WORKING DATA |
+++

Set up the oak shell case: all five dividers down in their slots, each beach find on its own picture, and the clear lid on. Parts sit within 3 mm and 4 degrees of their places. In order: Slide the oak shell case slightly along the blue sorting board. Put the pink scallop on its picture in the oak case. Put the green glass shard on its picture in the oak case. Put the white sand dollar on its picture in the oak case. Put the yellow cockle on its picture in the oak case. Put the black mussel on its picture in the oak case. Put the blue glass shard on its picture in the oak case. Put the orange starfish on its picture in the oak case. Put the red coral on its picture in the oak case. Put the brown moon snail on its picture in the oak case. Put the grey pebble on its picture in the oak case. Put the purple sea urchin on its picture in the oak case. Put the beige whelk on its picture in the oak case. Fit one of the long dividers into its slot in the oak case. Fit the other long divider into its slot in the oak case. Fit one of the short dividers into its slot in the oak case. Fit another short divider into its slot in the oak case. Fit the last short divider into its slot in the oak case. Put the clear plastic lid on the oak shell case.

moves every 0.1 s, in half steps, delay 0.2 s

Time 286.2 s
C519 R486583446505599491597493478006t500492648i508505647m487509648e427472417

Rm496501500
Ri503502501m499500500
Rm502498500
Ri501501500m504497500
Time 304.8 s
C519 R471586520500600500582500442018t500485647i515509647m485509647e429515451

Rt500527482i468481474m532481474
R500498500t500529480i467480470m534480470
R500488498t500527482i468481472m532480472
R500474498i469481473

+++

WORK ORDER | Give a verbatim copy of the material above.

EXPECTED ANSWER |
Set up the oak shell case: all five dividers down in their slots, each beach find on its own picture, and the clear lid on. Parts sit within 3 mm and 4 degrees of their places. In order: Slide the oak shell case slightly along the blue sorting board. Put the pink scallop on its picture in the oak case. Put the green glass shard on its picture in the oak case. Put the white sand dollar on its picture in the oak case. Put the yellow cockle on its picture in the oak case. Put the black mussel on its picture in the oak case. Put the blue glass shard on its picture in the oak case. Put the orange starfish on its picture in the oak case. Put the red coral on its picture in the oak case. Put the brown moon snail on its picture in the oak case. Put the grey pebble on its picture in the oak case. Put the purple sea urchin on its picture in the oak case. Put the beige whelk on its picture in the oak case. Fit one of the long dividers into its slot in the oak case. Fit the other long divider into its slot in the oak case. Fit one of the short dividers into its slot in the oak case. Fit another short divider into its slot in the oak case. Fit the last short divider into its slot in the oak case. Put the clear plastic lid on the oak shell case.

moves every 0.1 s, in half steps, delay 0.2 s

Time 286.2 s
C519 R486583446505599491597493478006t500492648i508505647m487509648e427472417

Rm496501500
Ri503502501m499500500
Rm502498500
Ri501501500m504497500
Time 304.8 s
C519 R471586520500600500582500442018t500485647i515509647m485509647e429515451

Rt500527482i468481474m532481474
R500498500t500529480i467480470m534480470
R500488498t500527482i468481472m532480472
R500474498i469481473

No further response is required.